Wow four pages in 36 hours, it will take a while to read
first:
Yeah, it did seem likely that besides reasons of national prestige (which was often tied to the production of uselessly big battleships in the pre-war period), there wouldn't be much real point for ever-increasingly large ships - especially if you're saying that they can't really be built!
(Out of interest and showing my complete lack of knowledge of all things naval - would these H-Class Battleships be bigger than carriers, and if not, how did Germany plan to build carriers in real life?)
However, I suppose you could attempt to have some rationale for developing huge gunned battleships to act as super-diplomatic gunboats -> So, more designed to threaten coastal cities with bombardment, than to actually be used in naval warfare...
I'm not really saying they can't be build, I'm saying that no player would try building them. Just like in vanilla, most people say it's better to build Carriers, and AC. than to build superBB's.
They where several designs, H-39 to H-44 every design was bigger, better armed longer, etc, most were never really planned to build, H44 was going to be bigger than any port facility that germany had, I think H44 was going to be as big as the Nimitz-class carrier.

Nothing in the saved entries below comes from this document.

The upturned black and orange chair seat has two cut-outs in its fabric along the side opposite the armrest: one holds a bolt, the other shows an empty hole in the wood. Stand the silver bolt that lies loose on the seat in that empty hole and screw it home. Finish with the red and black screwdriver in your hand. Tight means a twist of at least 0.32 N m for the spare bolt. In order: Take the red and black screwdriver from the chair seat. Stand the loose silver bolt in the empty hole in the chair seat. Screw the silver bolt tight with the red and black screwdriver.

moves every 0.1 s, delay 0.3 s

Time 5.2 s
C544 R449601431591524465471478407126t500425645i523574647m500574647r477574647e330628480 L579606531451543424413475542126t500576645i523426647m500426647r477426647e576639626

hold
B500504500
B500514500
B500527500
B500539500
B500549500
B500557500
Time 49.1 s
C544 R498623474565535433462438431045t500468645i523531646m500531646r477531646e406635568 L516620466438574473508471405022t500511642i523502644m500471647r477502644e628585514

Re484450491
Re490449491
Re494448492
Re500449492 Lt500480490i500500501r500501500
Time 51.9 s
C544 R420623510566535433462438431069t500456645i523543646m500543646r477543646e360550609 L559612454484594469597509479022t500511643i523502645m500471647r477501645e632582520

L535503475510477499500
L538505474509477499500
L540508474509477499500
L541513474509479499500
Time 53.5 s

All I'm saying is BB's should be bigger and would be VERY bad to lose one. worse than vanila, that they cost more, and that could give you a couple of events for GER to modernize your fleet, and build the next 4 BB's (the ones that would correspond to this decade), that would decrease your investment in other areas. Also, every admiralty would want one, military establishment is very traditional, adopting new ideas is easy to officers but very hard to change the way old almirals think, and those are the ones that really control the navy's.
Regarding even bigger battleships I have a rabidly drooling small Wilhelm II on my left shoulder and a little Tirpitz who is rubbing his hands in glee on my right shoulder, so...
Wotan-class! Wotan-class! Wotan-class!
^^that's exactly what I'm thinking.
#1227 :
Here's some ideas generaly speaking on the german and french doctrines and the background on what lead to their development...
WOW
cool, needed a while to read that, it sounds great.
The germans later on get techs that I practicaly stole from the vanilla US doctrines, so they will get more combined arms later on. In the start the have some units which could be considered mechanized - 3 Cav/AC, 1 Inf/AC and 1 tank division.
French doctrine goes from wide front attacks to the fine-tuning of the armored breakthrough and the 'fanning-out' that follows it, evolving into a practice where the mechanized divisions are made out of brigades capable of independent operations.
^^Excelent
T-hiddemen's Wotan 14x18" guns
can you imagine the bang!!
Eddit: comas and removed a little line that I was not to sure about.